For k8s_namespace_name, the index might look like:

  • ingress-nginx > [Row 1, Row 3]
  • ziox > [Row 2]
  • cert-manager > [Row 4]

A query for k8s_namespace_name = 'ingress-nginx' retrieves those rows directly, without scanning unrelated records. By keeping these indexes, Tantivy avoids full scans across millions or billions of records. This results in queries that return in milliseconds rather than seconds.

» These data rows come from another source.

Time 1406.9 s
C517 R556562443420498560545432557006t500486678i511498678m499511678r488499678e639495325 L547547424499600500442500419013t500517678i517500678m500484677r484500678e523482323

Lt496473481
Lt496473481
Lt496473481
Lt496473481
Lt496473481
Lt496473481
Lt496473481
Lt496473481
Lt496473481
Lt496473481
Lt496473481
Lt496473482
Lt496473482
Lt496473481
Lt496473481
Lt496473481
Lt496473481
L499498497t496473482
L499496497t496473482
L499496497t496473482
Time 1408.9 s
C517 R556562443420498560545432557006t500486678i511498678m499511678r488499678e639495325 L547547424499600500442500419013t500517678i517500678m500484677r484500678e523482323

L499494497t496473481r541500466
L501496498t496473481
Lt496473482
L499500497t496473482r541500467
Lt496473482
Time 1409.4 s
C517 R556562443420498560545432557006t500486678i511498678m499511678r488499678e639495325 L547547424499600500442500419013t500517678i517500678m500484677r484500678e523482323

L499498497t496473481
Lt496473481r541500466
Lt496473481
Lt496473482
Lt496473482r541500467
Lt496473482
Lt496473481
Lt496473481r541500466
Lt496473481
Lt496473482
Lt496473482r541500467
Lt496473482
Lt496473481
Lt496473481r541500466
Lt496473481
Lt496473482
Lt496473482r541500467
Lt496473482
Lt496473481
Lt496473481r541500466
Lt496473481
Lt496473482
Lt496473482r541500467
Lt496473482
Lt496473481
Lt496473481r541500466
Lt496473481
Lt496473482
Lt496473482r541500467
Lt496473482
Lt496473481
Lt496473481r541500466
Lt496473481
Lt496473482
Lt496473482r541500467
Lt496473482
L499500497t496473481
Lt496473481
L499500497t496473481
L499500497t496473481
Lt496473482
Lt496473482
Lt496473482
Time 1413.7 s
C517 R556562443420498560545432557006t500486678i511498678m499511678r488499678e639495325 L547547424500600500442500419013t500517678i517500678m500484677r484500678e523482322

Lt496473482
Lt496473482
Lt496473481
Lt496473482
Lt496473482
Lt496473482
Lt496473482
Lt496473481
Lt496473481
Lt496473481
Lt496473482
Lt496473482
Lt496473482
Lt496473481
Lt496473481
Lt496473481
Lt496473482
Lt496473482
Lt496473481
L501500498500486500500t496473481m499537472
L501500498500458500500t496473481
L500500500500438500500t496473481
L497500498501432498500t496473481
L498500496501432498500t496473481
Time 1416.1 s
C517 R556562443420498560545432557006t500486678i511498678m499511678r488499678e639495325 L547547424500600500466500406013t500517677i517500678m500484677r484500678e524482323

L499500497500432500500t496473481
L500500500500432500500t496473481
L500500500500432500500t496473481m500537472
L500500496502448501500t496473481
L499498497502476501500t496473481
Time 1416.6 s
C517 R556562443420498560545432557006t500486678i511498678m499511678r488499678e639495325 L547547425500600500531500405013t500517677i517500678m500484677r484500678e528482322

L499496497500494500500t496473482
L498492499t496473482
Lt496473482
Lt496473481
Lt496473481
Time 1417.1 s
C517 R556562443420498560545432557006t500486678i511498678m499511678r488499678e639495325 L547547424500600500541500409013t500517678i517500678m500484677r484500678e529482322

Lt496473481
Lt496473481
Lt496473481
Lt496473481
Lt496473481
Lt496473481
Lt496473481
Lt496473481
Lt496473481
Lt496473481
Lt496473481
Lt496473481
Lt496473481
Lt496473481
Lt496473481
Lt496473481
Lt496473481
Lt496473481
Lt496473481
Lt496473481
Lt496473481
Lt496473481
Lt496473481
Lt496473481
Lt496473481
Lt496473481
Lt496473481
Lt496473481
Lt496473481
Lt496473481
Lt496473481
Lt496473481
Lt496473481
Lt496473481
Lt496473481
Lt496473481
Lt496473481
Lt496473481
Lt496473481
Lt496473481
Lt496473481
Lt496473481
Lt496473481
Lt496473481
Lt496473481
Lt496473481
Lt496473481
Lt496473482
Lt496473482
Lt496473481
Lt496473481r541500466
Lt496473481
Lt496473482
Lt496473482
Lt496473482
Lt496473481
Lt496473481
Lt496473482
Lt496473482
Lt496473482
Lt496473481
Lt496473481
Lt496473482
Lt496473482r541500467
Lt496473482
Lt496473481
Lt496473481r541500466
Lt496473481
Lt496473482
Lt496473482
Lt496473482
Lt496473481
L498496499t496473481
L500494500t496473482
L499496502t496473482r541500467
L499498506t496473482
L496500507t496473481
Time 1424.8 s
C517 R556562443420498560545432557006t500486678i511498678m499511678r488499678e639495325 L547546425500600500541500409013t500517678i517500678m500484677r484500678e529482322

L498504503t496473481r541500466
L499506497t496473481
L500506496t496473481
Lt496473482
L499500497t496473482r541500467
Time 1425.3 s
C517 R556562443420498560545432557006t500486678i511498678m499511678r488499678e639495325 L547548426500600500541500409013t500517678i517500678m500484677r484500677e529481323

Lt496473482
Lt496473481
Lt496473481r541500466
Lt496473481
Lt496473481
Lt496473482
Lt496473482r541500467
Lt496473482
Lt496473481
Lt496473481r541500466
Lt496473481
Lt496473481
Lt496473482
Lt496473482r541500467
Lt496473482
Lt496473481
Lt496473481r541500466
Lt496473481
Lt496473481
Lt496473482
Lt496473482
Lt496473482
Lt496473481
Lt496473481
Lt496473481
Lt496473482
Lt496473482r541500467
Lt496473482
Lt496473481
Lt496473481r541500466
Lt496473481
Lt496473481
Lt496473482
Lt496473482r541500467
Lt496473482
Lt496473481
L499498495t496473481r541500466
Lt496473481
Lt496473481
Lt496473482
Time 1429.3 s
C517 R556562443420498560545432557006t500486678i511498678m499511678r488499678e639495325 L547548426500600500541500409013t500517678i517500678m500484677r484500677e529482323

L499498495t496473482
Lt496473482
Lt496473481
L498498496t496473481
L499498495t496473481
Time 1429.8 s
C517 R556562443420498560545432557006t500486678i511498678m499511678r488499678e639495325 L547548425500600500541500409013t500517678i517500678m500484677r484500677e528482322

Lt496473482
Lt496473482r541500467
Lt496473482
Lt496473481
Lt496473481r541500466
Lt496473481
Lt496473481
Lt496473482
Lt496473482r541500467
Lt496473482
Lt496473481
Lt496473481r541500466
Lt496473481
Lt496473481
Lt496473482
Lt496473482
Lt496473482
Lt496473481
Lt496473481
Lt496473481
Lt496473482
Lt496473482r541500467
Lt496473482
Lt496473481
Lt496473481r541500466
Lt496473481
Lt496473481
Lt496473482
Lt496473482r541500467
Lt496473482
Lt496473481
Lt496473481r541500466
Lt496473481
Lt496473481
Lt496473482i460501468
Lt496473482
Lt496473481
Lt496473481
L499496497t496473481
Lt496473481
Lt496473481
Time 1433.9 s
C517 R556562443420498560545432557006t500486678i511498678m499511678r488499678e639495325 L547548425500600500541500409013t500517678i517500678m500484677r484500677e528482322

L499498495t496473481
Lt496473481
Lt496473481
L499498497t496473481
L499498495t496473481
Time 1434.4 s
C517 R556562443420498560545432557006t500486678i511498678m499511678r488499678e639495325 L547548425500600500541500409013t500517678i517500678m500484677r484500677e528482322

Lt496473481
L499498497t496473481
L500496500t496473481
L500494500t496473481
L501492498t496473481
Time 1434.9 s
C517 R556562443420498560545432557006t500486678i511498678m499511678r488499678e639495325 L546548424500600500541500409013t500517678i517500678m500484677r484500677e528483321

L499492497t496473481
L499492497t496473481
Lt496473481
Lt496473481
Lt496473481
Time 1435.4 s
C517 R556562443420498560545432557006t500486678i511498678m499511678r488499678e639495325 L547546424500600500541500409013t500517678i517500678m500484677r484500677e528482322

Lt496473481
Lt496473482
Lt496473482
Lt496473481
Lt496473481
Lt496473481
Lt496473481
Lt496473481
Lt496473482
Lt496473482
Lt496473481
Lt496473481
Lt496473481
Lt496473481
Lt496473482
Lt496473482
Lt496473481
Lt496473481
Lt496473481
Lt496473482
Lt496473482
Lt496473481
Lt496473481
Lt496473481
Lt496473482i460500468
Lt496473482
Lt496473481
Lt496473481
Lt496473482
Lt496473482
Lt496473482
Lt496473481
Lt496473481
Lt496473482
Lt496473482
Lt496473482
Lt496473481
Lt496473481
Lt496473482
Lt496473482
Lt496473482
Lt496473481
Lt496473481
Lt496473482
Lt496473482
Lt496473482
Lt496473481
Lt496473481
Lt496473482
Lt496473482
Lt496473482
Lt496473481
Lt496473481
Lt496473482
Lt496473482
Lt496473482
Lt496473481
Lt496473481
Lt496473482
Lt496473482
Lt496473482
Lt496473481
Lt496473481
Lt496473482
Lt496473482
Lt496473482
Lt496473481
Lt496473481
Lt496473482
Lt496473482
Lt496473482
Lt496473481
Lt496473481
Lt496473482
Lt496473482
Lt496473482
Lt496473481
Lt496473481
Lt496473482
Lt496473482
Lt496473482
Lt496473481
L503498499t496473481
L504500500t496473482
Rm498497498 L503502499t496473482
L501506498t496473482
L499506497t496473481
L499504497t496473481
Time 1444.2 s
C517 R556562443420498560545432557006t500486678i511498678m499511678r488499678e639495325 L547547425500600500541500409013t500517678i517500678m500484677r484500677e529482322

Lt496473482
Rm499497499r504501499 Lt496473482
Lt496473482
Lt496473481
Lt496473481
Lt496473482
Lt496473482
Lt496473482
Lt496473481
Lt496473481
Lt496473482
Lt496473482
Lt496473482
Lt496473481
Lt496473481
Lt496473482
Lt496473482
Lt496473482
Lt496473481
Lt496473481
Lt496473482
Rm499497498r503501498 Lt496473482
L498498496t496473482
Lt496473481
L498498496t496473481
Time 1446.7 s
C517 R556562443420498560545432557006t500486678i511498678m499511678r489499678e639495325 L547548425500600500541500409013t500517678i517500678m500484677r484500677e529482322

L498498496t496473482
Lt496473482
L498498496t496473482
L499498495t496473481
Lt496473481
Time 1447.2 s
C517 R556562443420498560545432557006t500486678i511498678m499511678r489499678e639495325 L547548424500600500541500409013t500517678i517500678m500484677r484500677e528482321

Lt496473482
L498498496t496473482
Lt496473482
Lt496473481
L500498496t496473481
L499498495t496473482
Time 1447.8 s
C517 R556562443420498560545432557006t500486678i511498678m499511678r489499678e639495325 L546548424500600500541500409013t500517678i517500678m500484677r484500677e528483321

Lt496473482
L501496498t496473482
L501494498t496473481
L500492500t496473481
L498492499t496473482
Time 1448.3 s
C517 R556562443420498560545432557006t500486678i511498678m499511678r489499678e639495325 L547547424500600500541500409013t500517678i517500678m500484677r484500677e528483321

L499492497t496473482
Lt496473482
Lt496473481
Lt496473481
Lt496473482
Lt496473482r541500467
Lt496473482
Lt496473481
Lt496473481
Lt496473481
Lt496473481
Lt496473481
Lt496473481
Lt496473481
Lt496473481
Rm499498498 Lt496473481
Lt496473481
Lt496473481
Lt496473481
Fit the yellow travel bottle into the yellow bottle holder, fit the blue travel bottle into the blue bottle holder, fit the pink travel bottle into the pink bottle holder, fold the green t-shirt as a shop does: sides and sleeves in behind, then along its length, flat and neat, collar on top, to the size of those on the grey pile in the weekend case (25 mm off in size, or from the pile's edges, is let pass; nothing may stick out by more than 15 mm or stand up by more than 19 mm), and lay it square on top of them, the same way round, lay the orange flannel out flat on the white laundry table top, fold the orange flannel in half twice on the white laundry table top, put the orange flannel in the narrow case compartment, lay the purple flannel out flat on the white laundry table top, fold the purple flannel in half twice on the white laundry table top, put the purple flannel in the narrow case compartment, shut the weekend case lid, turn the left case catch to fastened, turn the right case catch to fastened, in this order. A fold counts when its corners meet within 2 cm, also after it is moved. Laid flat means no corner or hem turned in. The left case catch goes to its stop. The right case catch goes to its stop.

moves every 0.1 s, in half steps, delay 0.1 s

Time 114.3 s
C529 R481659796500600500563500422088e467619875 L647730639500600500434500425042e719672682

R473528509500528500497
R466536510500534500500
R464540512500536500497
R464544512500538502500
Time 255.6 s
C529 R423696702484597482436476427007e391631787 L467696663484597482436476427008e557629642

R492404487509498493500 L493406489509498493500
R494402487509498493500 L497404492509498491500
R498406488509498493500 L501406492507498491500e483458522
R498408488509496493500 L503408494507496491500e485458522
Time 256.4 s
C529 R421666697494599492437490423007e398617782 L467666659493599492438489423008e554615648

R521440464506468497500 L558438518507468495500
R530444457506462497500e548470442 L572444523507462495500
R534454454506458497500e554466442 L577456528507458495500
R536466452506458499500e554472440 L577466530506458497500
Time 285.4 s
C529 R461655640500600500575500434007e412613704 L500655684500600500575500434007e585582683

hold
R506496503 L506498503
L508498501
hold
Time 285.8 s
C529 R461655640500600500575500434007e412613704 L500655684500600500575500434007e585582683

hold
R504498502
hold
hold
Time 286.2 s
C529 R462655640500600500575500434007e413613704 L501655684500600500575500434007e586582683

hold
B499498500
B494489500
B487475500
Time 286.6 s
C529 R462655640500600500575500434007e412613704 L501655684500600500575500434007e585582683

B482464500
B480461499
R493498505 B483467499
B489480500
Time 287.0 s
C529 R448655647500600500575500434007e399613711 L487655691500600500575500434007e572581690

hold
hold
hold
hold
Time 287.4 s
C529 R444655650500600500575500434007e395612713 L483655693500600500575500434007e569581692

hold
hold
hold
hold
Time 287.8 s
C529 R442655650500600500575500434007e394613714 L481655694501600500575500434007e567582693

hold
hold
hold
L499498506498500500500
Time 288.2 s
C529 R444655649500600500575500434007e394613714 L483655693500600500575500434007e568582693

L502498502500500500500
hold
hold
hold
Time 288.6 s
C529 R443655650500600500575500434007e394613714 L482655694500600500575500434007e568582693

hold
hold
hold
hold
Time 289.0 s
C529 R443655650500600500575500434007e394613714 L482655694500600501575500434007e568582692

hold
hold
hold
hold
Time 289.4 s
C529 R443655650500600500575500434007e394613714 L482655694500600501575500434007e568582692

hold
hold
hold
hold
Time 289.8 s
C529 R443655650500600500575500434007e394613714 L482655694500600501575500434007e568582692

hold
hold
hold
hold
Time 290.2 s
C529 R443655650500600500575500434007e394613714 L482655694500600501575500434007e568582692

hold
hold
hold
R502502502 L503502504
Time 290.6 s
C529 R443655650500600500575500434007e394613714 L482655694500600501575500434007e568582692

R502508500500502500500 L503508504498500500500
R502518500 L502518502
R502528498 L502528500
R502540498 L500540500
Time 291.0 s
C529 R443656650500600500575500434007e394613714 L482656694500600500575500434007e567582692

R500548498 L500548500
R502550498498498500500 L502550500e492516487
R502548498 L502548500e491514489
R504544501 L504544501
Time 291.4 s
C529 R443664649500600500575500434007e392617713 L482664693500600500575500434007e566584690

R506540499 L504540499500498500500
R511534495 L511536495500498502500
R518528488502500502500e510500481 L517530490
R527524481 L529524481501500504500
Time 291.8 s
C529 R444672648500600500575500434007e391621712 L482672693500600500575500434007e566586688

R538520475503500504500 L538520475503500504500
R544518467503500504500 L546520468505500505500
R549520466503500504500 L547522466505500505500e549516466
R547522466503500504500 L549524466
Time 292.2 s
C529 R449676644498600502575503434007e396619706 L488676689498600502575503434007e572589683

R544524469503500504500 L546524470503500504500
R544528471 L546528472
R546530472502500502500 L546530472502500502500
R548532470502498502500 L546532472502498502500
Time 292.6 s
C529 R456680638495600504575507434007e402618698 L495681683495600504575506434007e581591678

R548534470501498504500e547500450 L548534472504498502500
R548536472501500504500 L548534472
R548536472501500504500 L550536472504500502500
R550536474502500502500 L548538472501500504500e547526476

Configure Environment Variable

To enable Tantivy indexing, configure the following environment variable:

ZO_ENABLE_INVERTED_INDEX = true

Query behavior

Tantivy optimizes queries differently based on whether the field is full-text or secondary. Using the right operator for each field type ensures the query is served from the index instead of scanning logs.

Full-text index scenarios

Correct usage

  • Use match_all() for full-text index fields such as body or message:
    -- Return logs whose body contains the token "error"
    WHERE match_all('error');
    
  • Use NOT with match_all():
    -- Exclude logs whose body contains the token "error"
    WHERE NOT match_all('error');
    

Inefficient usage

-- Forces full string equality, bypasses token index
WHERE body = 'error';

Secondary index scenarios

Correct usage

  • Use = or IN (...) for secondary index fields such as k8s_namespace_name, k8s_pod_name, or k8s_container_name.
    -- Single value
    WHERE k8s_namespace_name = 'ingress-nginx';
    
    -- Multiple values
    WHERE k8s_namespace_name IN ('ingress-nginx', 'ziox', 'cert-manager');
    
  • Use NOT with = or IN (...)
    -- Exclude one exact value
    WHERE NOT (k8s_namespace_name = 'ingress-nginx');
    
    -- Exclude multiple values
    WHERE k8s_namespace_name NOT IN ('ziox', 'cert-manager');
    

Inefficient usage

-- Treated as a token search, no advantage over '='
WHERE match_all('ingress-nginx');

Mixed scenarios

When a query combines full-text and secondary fields, apply the best operator for each part.

Correct usage

WHERE match_all('error')
  AND k8s_namespace_name = 'ingress-nginx';
  • match_all('error') uses full-text index.
  • k8s_namespace_name = 'ingress-nginx' uses secondary index.

Incorrect usage

-- Both operators used incorrectly
WHERE body = 'error'
  AND match_all('ingress-nginx');

AND and OR operator behavior

AND behavior

  • If both sides are indexable, Tantivy intersects the row sets from each index.
  • If one side is not indexable, the indexable side is still accelerated by Tantivy, and the other side is resolved in DataFusion.

Examples

-- Fast: both sides indexable
WHERE match_all('error') AND k8s_namespace_name = 'ingress-nginx';

-- Mixed: one side indexable, one not
WHERE match_all('error') AND body LIKE '%error%';

OR behavior

  • If all branches of the OR are indexable, Tantivy unites the row sets efficiently.
  • If any branch is not indexable, the entire OR is not indexable. The query runs in DataFusion.

Examples

-- Fast: both indexable
WHERE match_all('error') OR k8s_namespace_name = 'ziox';

-- Slower: both sides are not indexable
WHERE match_all('error') OR body LIKE '%error%';

NOT with grouped conditions

-- Exclude when either namespace = ziox OR body contains error
WHERE NOT (k8s_namespace_name = 'ziox' OR match_all('error'));

Verify if a query is using Tantivy

To confirm whether a query used the Tantivy inverted index:

  1. Open the browser developer tools and go to the Network tab.
  2. Inspect the query response JSON.
  3. Under took_detail, check the value of idx_took:

    • If idx_took is greater than 0, the query used the inverted index.
    • If idx_took is 0, the query did not use the inverted index.